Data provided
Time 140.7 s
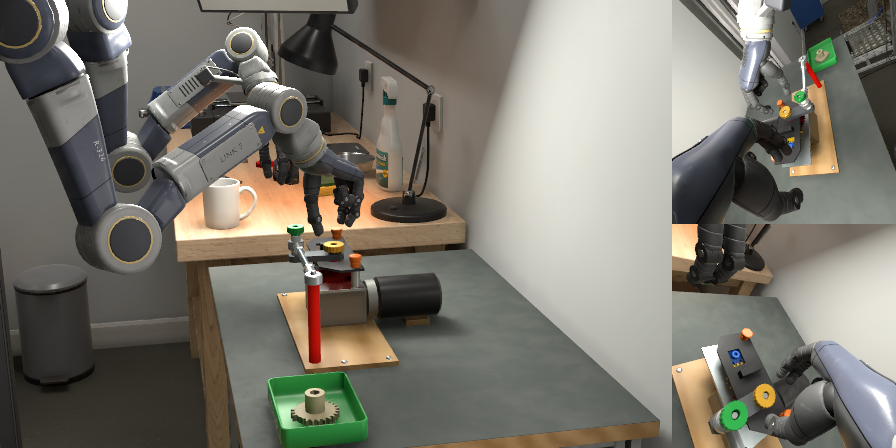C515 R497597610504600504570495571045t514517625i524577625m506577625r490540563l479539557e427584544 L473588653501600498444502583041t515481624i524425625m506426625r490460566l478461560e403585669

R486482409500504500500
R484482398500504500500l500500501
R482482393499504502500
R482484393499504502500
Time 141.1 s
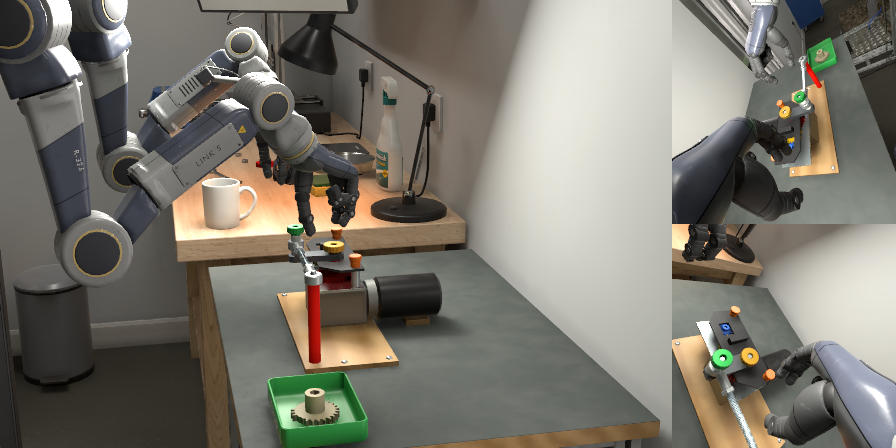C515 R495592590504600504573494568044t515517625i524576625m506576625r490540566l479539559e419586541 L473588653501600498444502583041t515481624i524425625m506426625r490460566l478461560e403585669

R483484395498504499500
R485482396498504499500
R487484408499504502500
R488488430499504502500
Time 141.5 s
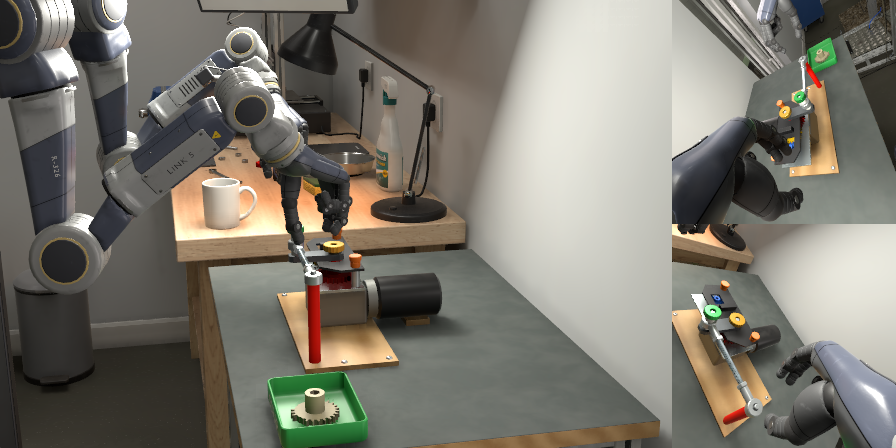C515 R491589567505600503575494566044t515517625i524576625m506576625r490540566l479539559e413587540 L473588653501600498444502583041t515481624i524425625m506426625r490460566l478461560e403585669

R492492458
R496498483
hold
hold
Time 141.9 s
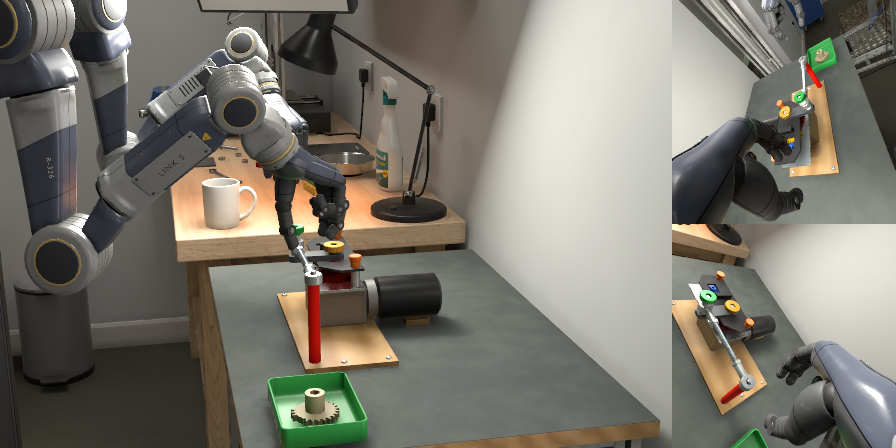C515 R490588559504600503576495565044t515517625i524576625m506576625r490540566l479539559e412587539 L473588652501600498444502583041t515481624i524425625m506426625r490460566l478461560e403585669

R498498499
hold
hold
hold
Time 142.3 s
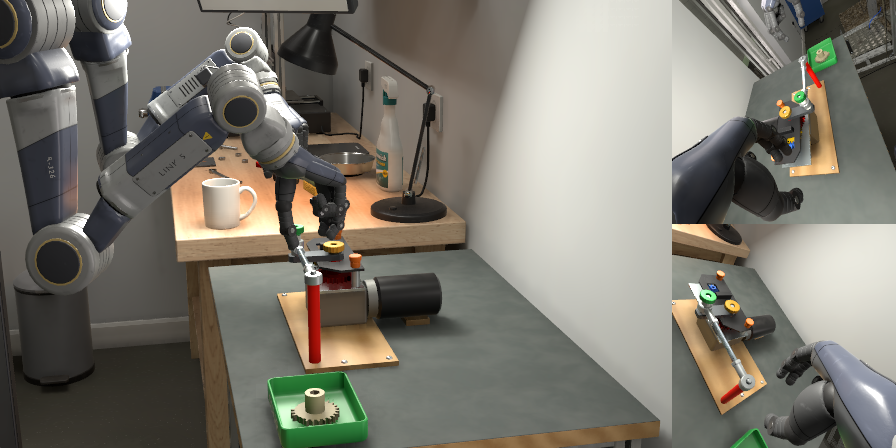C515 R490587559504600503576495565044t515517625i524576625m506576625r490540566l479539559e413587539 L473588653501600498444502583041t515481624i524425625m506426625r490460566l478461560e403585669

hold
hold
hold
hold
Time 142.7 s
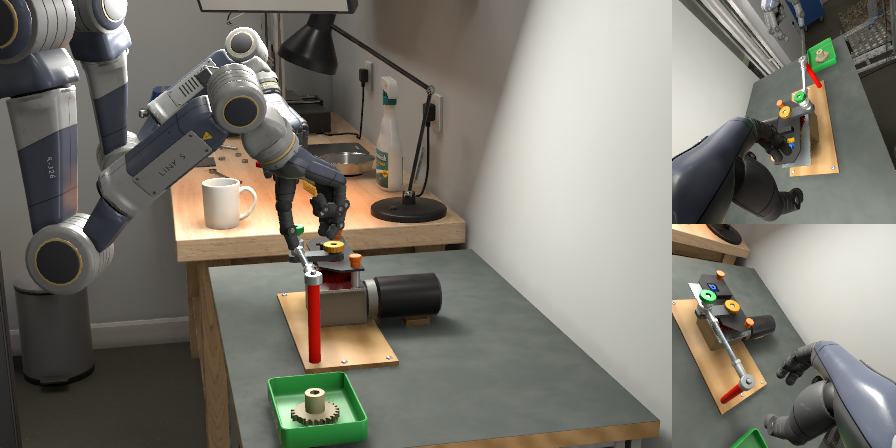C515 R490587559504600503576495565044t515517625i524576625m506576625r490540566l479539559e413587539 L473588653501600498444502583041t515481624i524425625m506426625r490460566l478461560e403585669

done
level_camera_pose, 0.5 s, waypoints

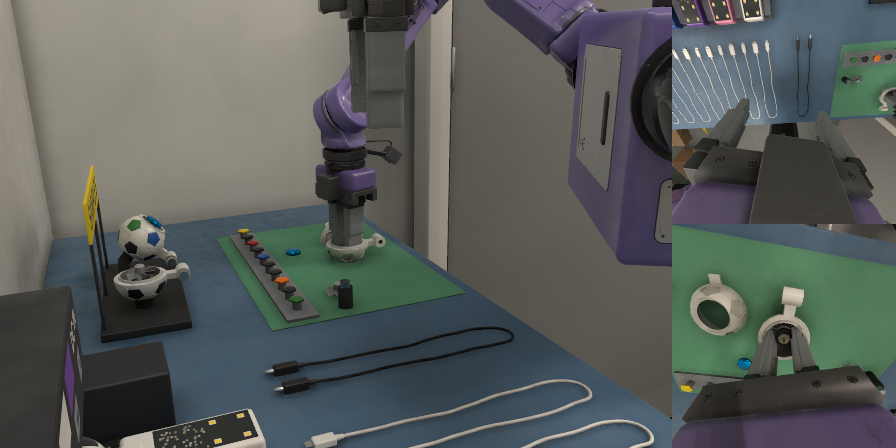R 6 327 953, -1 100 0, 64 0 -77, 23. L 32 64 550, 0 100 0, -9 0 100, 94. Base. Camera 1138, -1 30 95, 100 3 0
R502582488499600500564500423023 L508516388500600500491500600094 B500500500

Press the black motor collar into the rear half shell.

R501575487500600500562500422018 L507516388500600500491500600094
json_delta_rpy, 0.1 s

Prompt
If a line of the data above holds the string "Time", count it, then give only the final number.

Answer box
6